30Want wij kennen Hem, Die gezegd heeft: Mijn is de wraak, Ik zal het vergelden, spreekt de Heere. En wederom: De Heere zal Zijn volk oordelen.
31Vreselijk is het te vallen in de handen des levenden Gods.
32Doch gedenkt de vorige dagen, in dewelke, nadat gij verlicht zijt geweest, gij veel strijd des lijdens hebt verdragen.
33Ten dele, als gij door smaadheden en verdrukkingen een schouwspel geworden zijt; en ten dele, als gij gemeenschap gehad hebt met degenen, die alzo behandeld werden.
34Want gij hebt ook over mijn banden medelijden gehad, en de roving uwer goederen met blijdschap aangenomen, wetende, dat gij hebt in uzelven een beter en blijvend goed in de hemelen.

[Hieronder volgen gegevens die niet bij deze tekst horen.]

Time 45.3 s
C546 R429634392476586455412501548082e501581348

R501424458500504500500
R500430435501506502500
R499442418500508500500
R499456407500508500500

35Werpt dan uw vrijmoedigheid niet weg, welke een grote vergelding des loons heeft.
36Want gij hebt lijdzaamheid van node, opdat gij, den wil van God gedaan hebbende, de beloftenis moogt wegdragen;
37Want: Nog een zeer weinig tijds en Hij, Die te komen staat, zal komen, en niet vertoeven.
38Maar de rechtvaardige zal uit het geloof leven; en zo iemand zich onttrekt, Mijn ziel heeft in hem geen behagen.
39Maar wij zijn niet van degenen, die zich onttrekken ten verderve, maar van degenen, die geloven tot behouding der ziel.